Ahora bien, ¿todo eso cabe en las condiciones del pliego firmado? Hay dudas, sobre todo porque la Ley de contratos con la Administración –que lo vayan preguntando a la Diputación de Málaga– deja muy poco margen a la inventiva y los cambios. Pero si se resuelve el aspecto legal, detrás viene la búsqueda de la fórmula, que parece casi mágica, de cómo conseguir que ese escaso cuarto de plaza habitual se vea engrosado en número suficiente para que no resulte condición necesaria para la empresa trabajar a pérdidas el resto de la temporada.
Jugando con un factor y con otro, la realidad nos lleva a pensar que Madrid está en la tesitura de decidir que en adelante tiene que ser otra cosa.

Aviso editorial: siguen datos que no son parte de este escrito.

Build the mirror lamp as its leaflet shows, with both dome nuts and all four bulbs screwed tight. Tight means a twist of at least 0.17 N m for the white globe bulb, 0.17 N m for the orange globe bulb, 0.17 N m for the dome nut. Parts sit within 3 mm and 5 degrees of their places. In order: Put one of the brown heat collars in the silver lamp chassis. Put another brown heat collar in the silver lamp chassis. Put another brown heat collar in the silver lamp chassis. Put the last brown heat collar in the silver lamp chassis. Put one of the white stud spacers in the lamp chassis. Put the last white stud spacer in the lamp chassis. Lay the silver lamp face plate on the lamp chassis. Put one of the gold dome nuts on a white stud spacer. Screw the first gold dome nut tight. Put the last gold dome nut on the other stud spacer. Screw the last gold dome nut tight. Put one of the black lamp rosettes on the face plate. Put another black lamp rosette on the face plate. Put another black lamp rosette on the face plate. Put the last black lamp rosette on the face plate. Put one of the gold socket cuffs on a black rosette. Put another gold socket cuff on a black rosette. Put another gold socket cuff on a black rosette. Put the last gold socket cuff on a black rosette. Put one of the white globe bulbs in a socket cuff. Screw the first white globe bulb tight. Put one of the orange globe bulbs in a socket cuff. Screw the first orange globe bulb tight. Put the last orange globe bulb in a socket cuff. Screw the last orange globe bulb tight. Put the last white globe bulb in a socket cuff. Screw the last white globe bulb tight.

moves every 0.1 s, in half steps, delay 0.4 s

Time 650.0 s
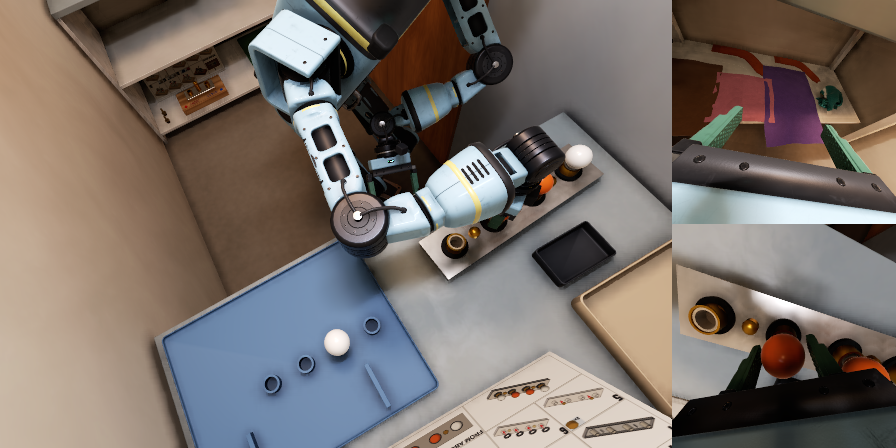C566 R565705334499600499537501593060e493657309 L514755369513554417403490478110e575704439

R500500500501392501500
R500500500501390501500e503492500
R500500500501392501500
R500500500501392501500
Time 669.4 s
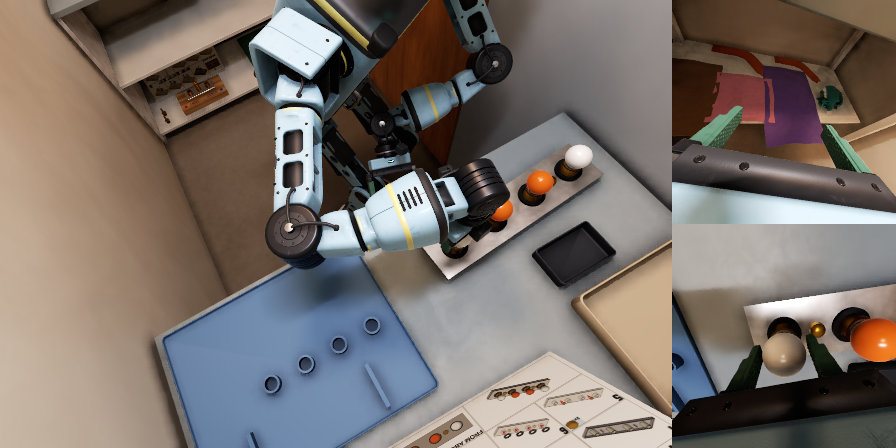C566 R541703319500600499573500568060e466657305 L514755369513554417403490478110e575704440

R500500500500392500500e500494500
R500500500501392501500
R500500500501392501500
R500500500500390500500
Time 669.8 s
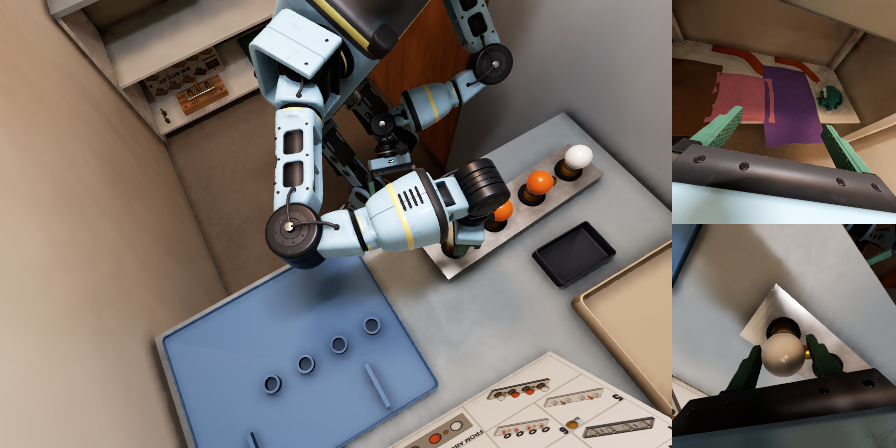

Habrá que mantener intocable el principio de que es plaza de temporada, no tanto por lo que supone en la capital de España, que es mucho, sino sobre todo por lo que representaría lo contrario para la Fiesta en su conjunto.

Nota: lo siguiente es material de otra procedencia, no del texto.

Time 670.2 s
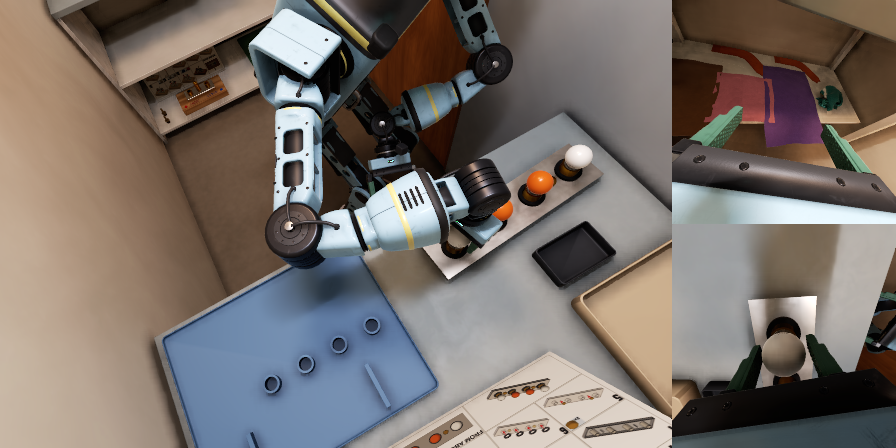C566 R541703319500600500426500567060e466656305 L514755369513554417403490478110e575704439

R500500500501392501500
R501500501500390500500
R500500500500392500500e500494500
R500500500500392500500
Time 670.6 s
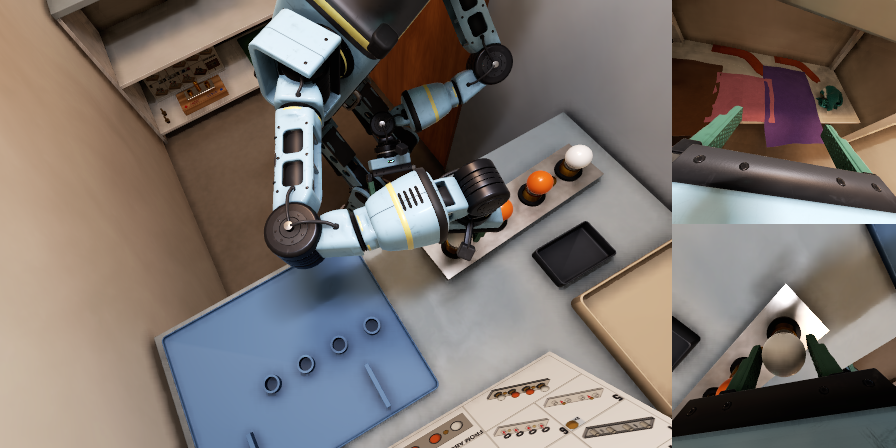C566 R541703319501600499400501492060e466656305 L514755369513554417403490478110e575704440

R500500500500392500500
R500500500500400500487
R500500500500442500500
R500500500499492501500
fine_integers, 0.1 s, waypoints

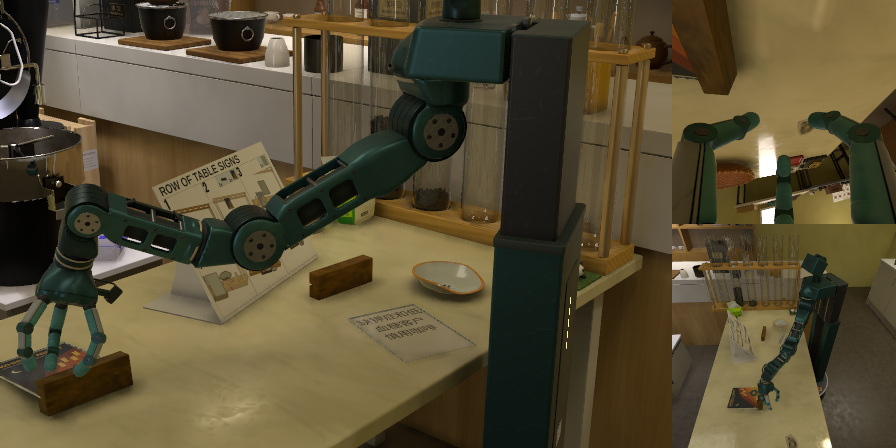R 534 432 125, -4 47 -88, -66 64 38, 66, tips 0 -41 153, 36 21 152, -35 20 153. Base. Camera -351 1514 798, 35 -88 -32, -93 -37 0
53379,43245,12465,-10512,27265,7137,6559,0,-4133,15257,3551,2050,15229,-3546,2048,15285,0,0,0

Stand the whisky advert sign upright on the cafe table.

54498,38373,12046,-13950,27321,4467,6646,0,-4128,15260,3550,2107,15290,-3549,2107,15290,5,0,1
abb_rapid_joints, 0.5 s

Pero carece de lógica y sentido mantener ese criterio inamovible sin buscar posibles alternativas que den solución a los problemas vigentes. Algunos piensan en la conveniencia de que en la legislación sobre consumo se hiciera una excepción en el caso de los abonos taurinos, que hoy vienen obligados a tener cerrados por completo los carteles antes de que se compre el abono. Hasta entonces, en muchas plazas de España el abono de temporada se podía comprar en blanco y se comenzaba a pagar, si era necesario, a partir de enero. ¿Este cambio es posible? Ni se sabe. Lo único seguro es que en el caso de Madrid resultaría muy conveniente, por más que hubiera que hacer todas las salvaguardas necesarias en defensa de los derechos de los consumidores.

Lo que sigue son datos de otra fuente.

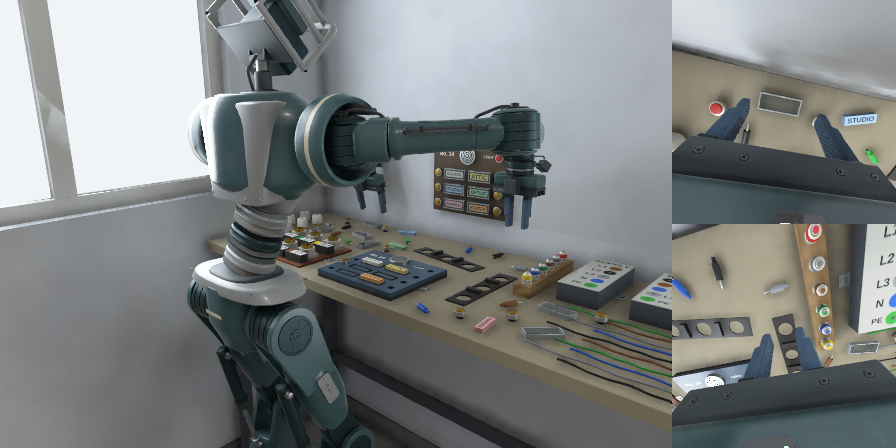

Y antecedentes hay: ¿Acaso en el futbol no se adquiere un abono general, con el añadido suplementario y voluntario de las competiciones europeas? Cierto que en este caso, cuando el aficionando adquiere su localidad ya conoce los 20 equipos van a dilucidar entre sí el campeonato. Pero nadie lea garantiza si en esos 20 partidos estará o no Ronaldo, por ejemplo; jugará, eso sí, su equipo preferido, sin embargo eso al final no deja de ser una generalidad. Si es que Ronaldo y sus colegas no forman parte más que de la mitología, la distinción no es muy diferente si se aplica a la presencia o no de El Juli o de Morante en un cartel.
Llevada a lo taurino, una fórmula de este tenor permitiría, entre otras cosas, que la reducción de precios para los abonados fuera algo mucho más que casi simbólica como ahora ocurre. El ejemplo lo tenemos, sin ir mas lejos, en los abonos de la tercera edad, que esos no fallan, precisamente por el precio al que salen. Desde luego, lo que no se sostiene, salvo que juguemos a devaluar la cartelería hasta niveles ínfimos como ocurrió en 2013, es mantener criterios muy estrictos sin, a cambio, buscar soluciones a problemas que hoy son ya endémicos.
Si a todo ello se le añade el condimento necesario de echarle un poquito de más imaginación a la organización y a la propia programación, a lo mejor por esos caminos se encuentra lo que hoy no pasa de ser un auténtico “bálsamo de Fierabrás”, aquel ungüento que todo lo curaba.